Why is my code faster with append() in a loop than with a large list?

Mon Jul 6 05:21:07 EDT 2009

2009/7/6 Xavier Ho <contact at xavierho.com>:
> Why is version B of the code faster than version A? (Only three lines
> different)

Here's a guess:

As the number you're testing gets larger, version A is creating very
big list. I'm not sure exactly how much overhead each list entry has
in python, but I guess it's at least 8 bytes: a 32-bit reference for
each list entry, and 32 bits to hold the int value (assuming a 32-bit
version of python). The solution you're looking for is a large 8 digit
number; let's say 80,000,000, for the sake of easy calculation.
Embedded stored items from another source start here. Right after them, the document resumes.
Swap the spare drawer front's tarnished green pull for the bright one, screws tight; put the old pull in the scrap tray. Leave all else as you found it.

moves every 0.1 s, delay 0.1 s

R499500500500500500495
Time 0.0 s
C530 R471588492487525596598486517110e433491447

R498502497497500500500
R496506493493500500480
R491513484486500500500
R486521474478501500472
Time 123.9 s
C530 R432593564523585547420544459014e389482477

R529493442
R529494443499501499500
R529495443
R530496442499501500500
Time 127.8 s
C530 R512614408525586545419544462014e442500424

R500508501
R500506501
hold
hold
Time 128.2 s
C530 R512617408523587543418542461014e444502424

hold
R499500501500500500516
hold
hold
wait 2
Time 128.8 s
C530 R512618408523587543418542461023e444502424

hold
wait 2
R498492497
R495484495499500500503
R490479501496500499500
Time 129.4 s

That
means, as you get close to the solution, you'll be trying to allocate
almost 640 Mb of memory for every number you're checking. That's going
to make the garbage collector work extremely hard. Also, depending on
how much memory your computer has free, you'll probably start hitting
virtual memory too, which will slow you down even further. Finally,
the reduce step has to process all 80,000,000 elements which is
clearly going to take a while.

Version b creates a list which is only as long as the largest prime
factor, so at worst the list size will be approx. sqrt(80,000,000),
which is approx. 8900 elements or approx. 72 Kb or memory - a much
more manageable size.

Hope that helps,

Vil.